WebGPU fitness for ML frameworks #66

dontcallmedom · 2020-08-19T09:55:12Z

@jasonmayes raises the question of whether WebGPU exposes the right API surface needed to support ML frameworks interactions with GPUs.

@jasonmayes, do you have a list of specific asks from the TFJS experience?

@grorg @tidoust any insights on this?

tidoust · 2020-08-19T10:42:01Z

Cc @Kangz

I'm afraid I don't have any insights on this for now.

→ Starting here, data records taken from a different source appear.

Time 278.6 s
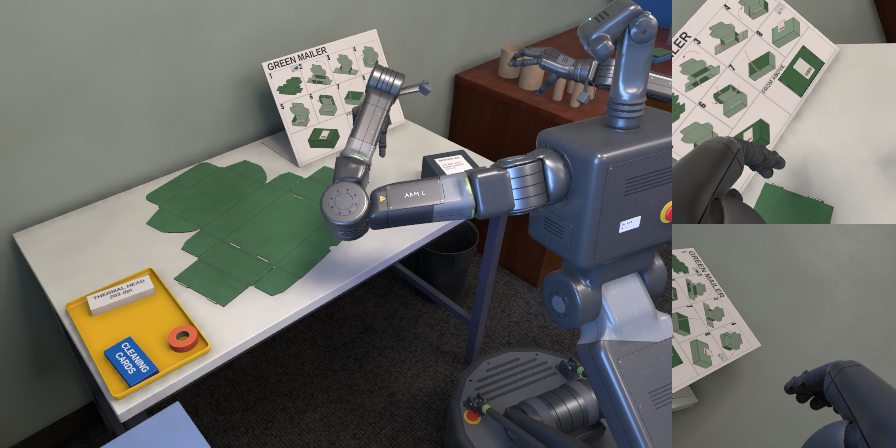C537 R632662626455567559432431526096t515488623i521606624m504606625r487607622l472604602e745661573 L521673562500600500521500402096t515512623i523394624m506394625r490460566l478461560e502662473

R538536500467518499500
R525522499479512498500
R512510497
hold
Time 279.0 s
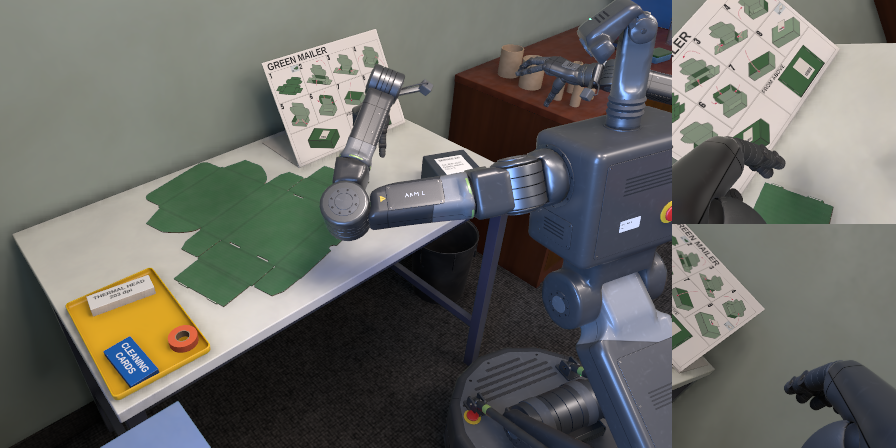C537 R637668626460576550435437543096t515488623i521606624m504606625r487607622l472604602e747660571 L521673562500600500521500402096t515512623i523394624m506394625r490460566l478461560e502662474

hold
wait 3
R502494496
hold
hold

Kangz · 2020-08-19T15:50:26Z

WebGPU provide compute shaders, by themselves they allow using "shared workgroup memory" which is nice but not the best you can do in native GPU ML today. Next are subgroup operations that could be a WebGPU extension and that some people are already looking at. And finally there's the cooperative matrix multiply (marketed as "tensor cores" by Nvidia): it might become a WebGPU extension if it becomes supported by more than one HW vendor.

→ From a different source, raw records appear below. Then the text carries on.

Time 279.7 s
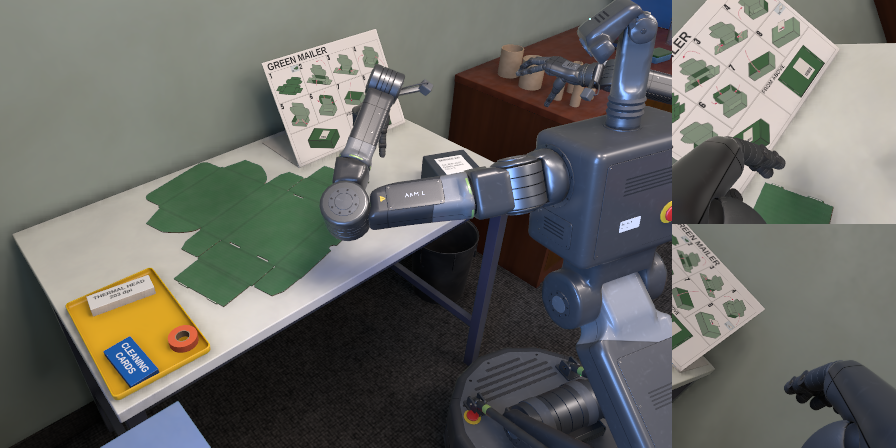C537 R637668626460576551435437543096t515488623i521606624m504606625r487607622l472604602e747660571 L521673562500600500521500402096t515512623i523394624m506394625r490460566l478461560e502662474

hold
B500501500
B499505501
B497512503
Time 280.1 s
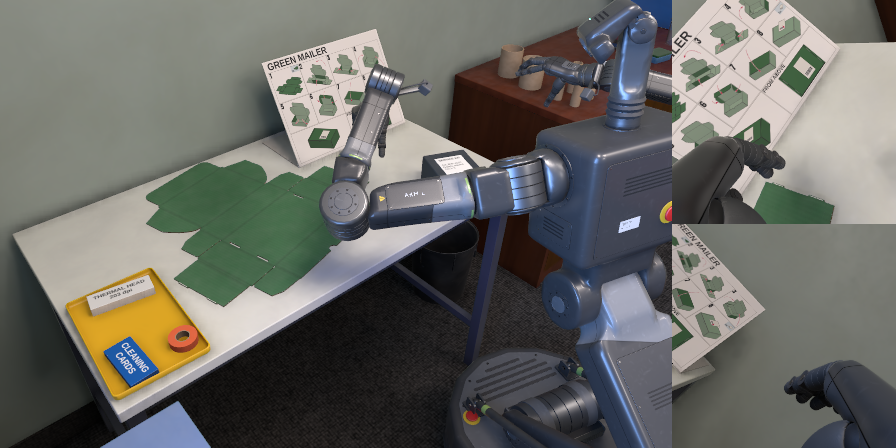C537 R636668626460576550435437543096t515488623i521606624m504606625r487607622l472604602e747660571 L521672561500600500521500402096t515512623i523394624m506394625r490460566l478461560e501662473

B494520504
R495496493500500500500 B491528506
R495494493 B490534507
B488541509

dontcallmedom · 2020-08-19T16:01:03Z

Thanks @Kangz, very useful! here is the link to the current discussion on subgroup operations for others' benefits.

jasonmayes · 2020-08-20T02:30:59Z

So one thing we wanted to find out is if there is a way to have garbage collection much like JS currently has, but for GPU related activities too. Right now we made TF.tidy() to somewhat deal with the release of memory when finished but newer users take time to realise this exists and it would be better if consistent with how JS generally functions - most JS devs do not even think about memory management as they are used to the JS garbage collector doing its thing.

jasonmayes · 2020-08-20T02:34:06Z

Adding @pyu10055 @dsmilkov @nsthorat @annxingyuan @tafsiri @lina128 for any wish list items related to this topic too (TF.js team)

Kangz · 2020-08-20T15:53:49Z

So one thing we wanted to find out is if there is a way to have garbage collection much like JS currently has, but for GPU related activities too. Right now we made TF.tidy() to somewhat deal with the release of memory when finished but newer users take time to realise this exists and it would be better if consistent with how JS generally functions - most JS devs do not even think about memory management as they are used to the JS garbage collector doing its thing.

There isn't really a way to do automatic GC of GPU resources, and this can be seen in WebGL's gl.deleteX, WebGPU's resource.destroy() or even ImageBitmap.close(). That's because some very small amount of JS objects can hold to large amounts of GPU memory. Either the GC knows about it and will run often to try to reclaim memory (bad for realtime applications and overall perf), or it will just see the JS objects and let GPU objects leak. It's not possible to trigger in Javascript GC when the GPU runs out of memory for many reasons, including that GPU objects are in different process and can't roundtrip to JS to ask for the GC to run.

anssiko · 2020-08-26T11:37:46Z

Newly added is a SIMD operations in WebGPU for ML talk by @mehmetoguzderin discussing proposed subgroup operations @Kangz mentioned.

@mehmetoguzderin feel free to provide your further perspectives in this issue for workshop discussions. Also please review other workshop talks relevant to this issue as well as the WebNN API spec and its open issues. In particular, the WebNN API issue webmachinelearning/webnn#6 discussing custom ops using lower-level APIs such as WebGPU.

mehmetoguzderin · 2020-08-26T13:31:09Z

@anssiko WebNN is very interesting; I will have a look at it. And I will provide input in this repository for anything workshop related. Thanks for the mention.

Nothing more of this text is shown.